Ini adalah penting karena Tuhan mulai berbicara kepada saya dari tahun lalu bahwa kita ini adalah gembala kota. Saya akan bertanya berapa banyak penduduk kotamu, dan berapa persen dari antaranya ada di gerejamu? Kita harus bekerjasama dengan yang lainnya supaya bisa memenangkan kota. Beberapa waktu yang lalu, saya bertemu dengan para pemimpin gereja untuk berdoa bersama. Dalam pertemuan itu saya diminta untuk memimpin dalam doa peperangan. Beberapa hari kemudian, sebelas bom tersebar di Medan. Seharusnya bom ini diledakkan pada jam ibadah sedang berlangsung. Tapi aneh bin ajaib, bom yang ada di Medan semuanya disetel untuk meledak pada pukul 24.00 wib. Sangat tidak masuk akal. Saya percaya mereka sebenarnya berencana menyetel jam 19.00 wib namun dibutakan oleh Tuhan sehingga disetel jam 24.00 wib. Allah kita dahsyat.
Kenapa Tuhan melindungi kota Medan dari serangkaian teror bom di malam Natal lalu? Karena gereja-gereja yang ada di Medan bersatu (unity). Sekarang ini bukan masanya lagi membanggakan gereja sendiri. Yang top itu Tuhan Yesus, kita ini hanya hamba. Begitu kita mau unity, kita percaya Tuhan akan memberkati berlimpah-limpah. Haheluya!
Ketiga, serius dengan Tuhan. Hari-hari ini jangan main-main, seriuslah dengan Tuhan. Lakukan segala sesuatu dalam pelayanan seperti untuk Tuhan dan bukannya manusia. Jangan anggap enteng kehadiran Tuhan. Karena lawatan Tuhan sekarang ini tergantung dari kesiapan kita menerimanya. Terhadap orang yang setia Tuhan berlaku setia. Terhadap orang yang tidak bercela, Tuhan berlaku tidak bercela. Terhadap orang yang menganggap enteng, Tuhan juga berlaku seperti itu. Ada hukum tabur tuai, apa yang kita tabur itu juga yang akan dituai.

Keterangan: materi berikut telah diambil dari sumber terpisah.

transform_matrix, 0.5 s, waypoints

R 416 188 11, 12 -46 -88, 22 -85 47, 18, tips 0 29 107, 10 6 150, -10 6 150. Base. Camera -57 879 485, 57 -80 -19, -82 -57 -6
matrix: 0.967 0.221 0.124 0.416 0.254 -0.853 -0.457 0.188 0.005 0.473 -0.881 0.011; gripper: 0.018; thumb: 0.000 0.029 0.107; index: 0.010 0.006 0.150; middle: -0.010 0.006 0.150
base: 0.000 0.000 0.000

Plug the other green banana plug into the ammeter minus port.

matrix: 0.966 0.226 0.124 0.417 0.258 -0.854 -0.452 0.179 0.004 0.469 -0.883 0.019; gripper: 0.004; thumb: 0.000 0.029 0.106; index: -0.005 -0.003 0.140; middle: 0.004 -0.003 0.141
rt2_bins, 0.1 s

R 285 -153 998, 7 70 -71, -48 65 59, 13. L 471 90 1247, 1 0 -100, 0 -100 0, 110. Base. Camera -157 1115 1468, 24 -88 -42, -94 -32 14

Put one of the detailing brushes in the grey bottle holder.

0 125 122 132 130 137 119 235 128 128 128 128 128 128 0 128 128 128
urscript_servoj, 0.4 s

“Karena itu TUHAN membalas kepadaku sesuai dengan kebenaranku, sesuai dengan kesucianku di depan mataNya. Terhadap orang yang setia Engkau berlaku setia, terhadap orang yang tidak bercela Engkau berlaku tidak bercela, terhadap orang yang suci Engkau berlaku suci, tetapi terhadap orang-orang yang bengkok Engkau berlaku belat-belit.” (2 Samuel 22:26-27).

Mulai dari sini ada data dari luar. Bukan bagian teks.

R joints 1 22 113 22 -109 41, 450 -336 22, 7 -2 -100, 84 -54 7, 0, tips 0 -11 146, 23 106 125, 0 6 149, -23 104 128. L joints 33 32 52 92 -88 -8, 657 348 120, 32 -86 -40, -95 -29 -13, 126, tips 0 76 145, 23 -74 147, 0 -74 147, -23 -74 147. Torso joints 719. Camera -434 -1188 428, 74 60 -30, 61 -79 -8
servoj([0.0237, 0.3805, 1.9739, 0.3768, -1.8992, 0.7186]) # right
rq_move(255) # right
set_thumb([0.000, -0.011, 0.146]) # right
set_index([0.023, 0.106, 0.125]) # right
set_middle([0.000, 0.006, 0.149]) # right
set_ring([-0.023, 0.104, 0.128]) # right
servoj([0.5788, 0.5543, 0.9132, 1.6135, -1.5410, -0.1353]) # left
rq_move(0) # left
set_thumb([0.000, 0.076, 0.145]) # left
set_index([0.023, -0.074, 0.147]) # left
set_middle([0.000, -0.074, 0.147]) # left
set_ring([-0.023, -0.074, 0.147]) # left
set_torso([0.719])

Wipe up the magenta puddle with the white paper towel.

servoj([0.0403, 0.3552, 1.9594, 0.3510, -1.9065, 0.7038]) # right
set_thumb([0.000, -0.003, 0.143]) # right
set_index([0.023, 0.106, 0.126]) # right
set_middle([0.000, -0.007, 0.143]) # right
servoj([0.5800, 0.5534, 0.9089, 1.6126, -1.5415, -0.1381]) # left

“Terkutuklah orang yang melaksanakan pekerjaan TUHAN dengan lalai, dan terkutuklah orang yang menghambat pedang-Nya dari penumpahan darah!” (Yeremia 48:10)

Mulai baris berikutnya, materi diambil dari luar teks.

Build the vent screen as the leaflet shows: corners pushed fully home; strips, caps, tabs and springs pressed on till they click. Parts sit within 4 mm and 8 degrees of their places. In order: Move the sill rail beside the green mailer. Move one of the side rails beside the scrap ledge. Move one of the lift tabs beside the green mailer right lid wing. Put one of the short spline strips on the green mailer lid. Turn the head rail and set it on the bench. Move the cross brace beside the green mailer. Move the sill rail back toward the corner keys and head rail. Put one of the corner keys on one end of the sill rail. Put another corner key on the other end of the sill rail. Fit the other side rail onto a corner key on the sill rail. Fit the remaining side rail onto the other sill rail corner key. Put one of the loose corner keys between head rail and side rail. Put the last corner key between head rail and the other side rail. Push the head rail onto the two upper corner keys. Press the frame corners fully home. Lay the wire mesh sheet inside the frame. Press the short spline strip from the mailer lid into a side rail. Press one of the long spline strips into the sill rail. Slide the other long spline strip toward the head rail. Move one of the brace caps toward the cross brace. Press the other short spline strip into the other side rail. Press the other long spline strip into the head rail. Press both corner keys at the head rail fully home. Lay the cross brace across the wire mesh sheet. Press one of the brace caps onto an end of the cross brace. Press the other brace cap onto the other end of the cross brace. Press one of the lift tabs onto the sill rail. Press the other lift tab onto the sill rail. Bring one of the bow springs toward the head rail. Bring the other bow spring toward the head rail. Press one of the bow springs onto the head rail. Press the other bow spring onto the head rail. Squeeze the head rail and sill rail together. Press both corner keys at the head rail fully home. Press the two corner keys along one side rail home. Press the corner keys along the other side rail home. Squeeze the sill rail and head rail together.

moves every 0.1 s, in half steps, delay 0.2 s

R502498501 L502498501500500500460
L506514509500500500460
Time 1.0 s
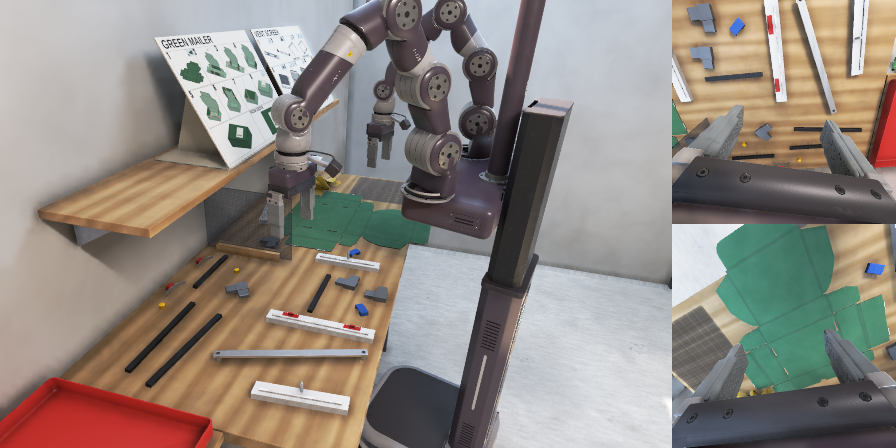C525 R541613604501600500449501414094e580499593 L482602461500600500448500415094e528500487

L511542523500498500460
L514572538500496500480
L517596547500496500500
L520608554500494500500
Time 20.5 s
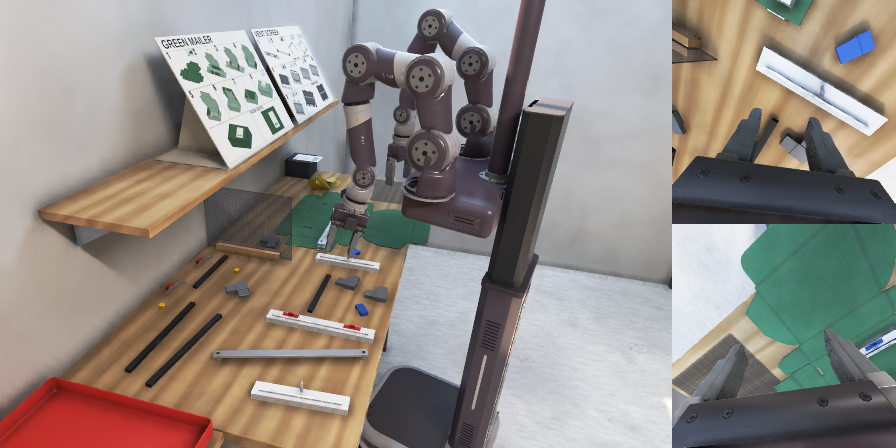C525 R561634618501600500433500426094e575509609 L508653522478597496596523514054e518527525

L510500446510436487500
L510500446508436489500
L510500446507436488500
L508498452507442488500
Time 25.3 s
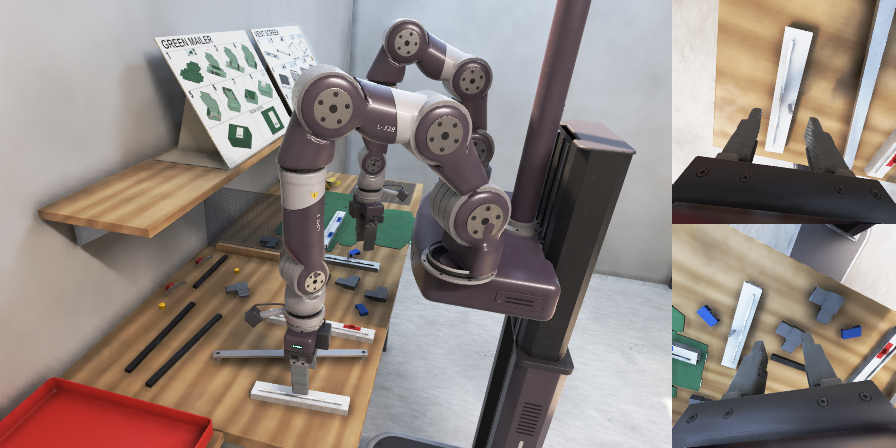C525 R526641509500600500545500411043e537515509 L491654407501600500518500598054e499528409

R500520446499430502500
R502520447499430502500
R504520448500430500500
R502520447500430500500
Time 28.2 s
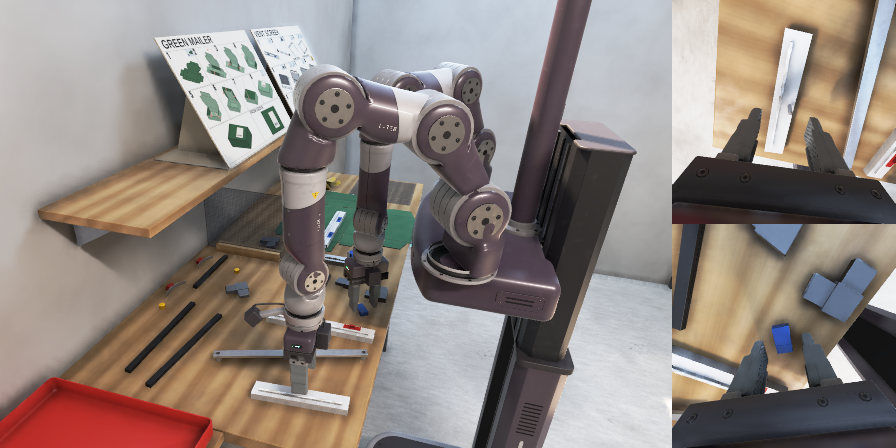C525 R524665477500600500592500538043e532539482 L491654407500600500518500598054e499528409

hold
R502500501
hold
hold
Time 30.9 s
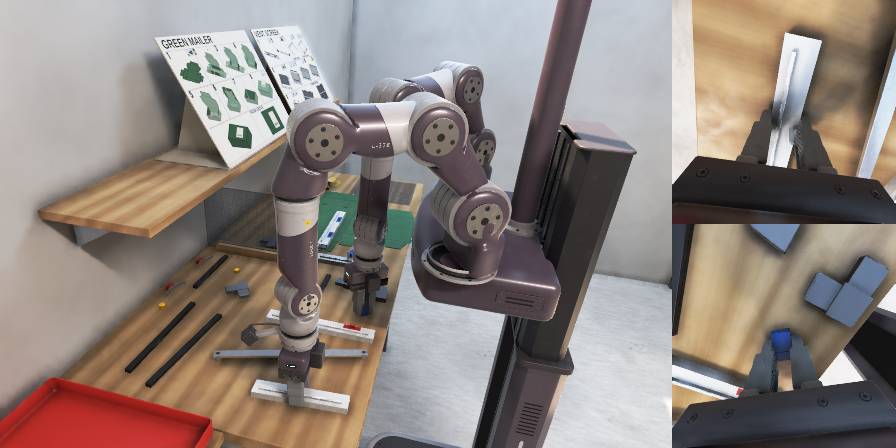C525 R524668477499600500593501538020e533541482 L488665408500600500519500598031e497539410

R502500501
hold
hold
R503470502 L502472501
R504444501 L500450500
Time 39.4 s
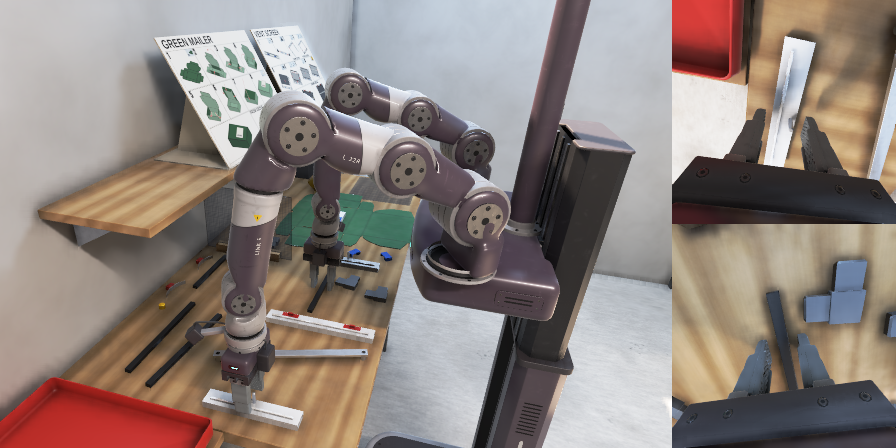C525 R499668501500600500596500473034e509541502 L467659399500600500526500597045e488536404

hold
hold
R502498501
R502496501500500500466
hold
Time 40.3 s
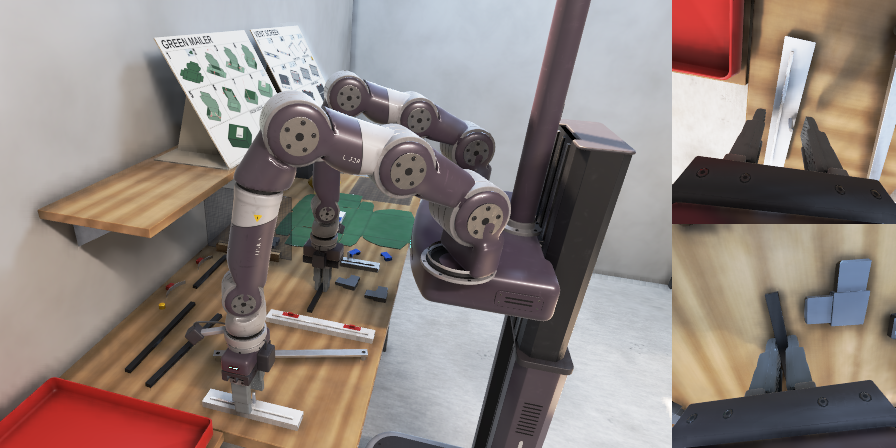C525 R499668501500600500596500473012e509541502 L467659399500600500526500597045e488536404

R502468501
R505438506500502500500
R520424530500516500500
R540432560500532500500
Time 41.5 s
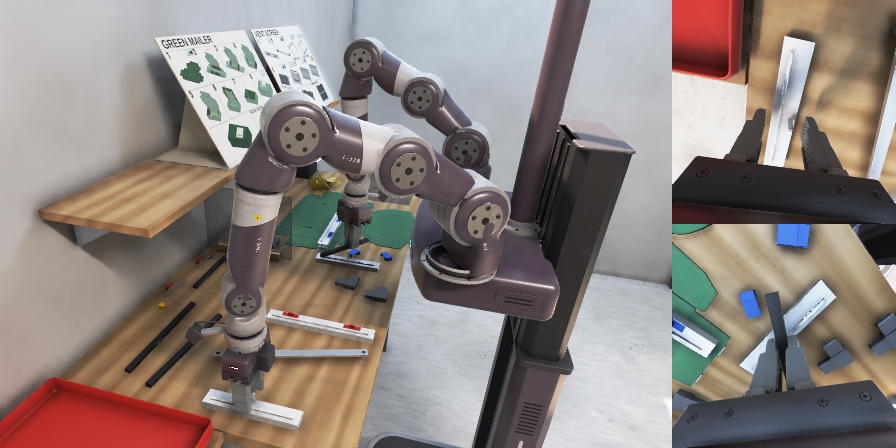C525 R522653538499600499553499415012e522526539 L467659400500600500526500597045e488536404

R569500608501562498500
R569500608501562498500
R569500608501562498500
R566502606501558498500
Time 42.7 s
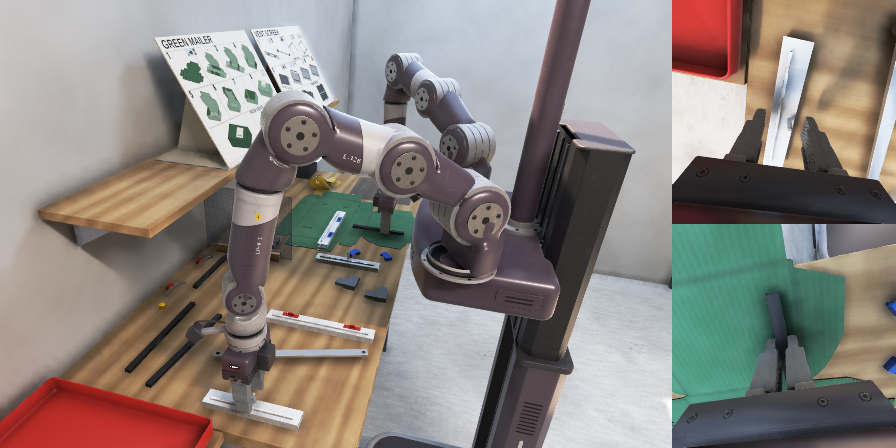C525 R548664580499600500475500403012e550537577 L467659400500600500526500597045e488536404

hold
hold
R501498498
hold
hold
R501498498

Jangan lalai melaksanakan pekerjaan Tuhan. Kalau Tuhan yang suruh, ikuti saja tanpa perlu membantah. Saya ingat pengalaman sewaktu mulai membuka ibadah di Medan Plaza. Waktu itu tidak ada uang sama sekali namun begitu mulai melangkah seketika itu juga Tuhan menyediakan segala yang diperlukan. Roma 1:17 berkata, “Orang benar akan hidup oleh iman.”
Seriuslah dengan Tuhan. Kalau kita setia pada perkara yang kecil maka Tuhan memberikan perkara yang lebih besar. Kalau perkara kecil sudah tidak setia bagaimana Tuhan sediakan hal yang lebih besar lagi. Tahun 2001 ini beberapa kontrak gedung tempat ibadah kita sudah habis masa kontraknya. Hati-hati. Mungkin kelihatannya kecil namun kalau tidak diperhatikan, bisa menghambat terselenggaranya ibadah di tempat tersebut. Saya ingat Januari 2000 tahun lalu sempat hampir tidak bisa ibadah di HDTI karena lalai memperhatikan masa kontrak gedung tersebut. Waktu kita perhatikan perkara-perkara yang kecil Tuhan akan mempercayakan perkara yang lebih besar lagi sehingga DIA membawa kita dari satu kemuliaan kepada kemuliaan berikutnya. Amin.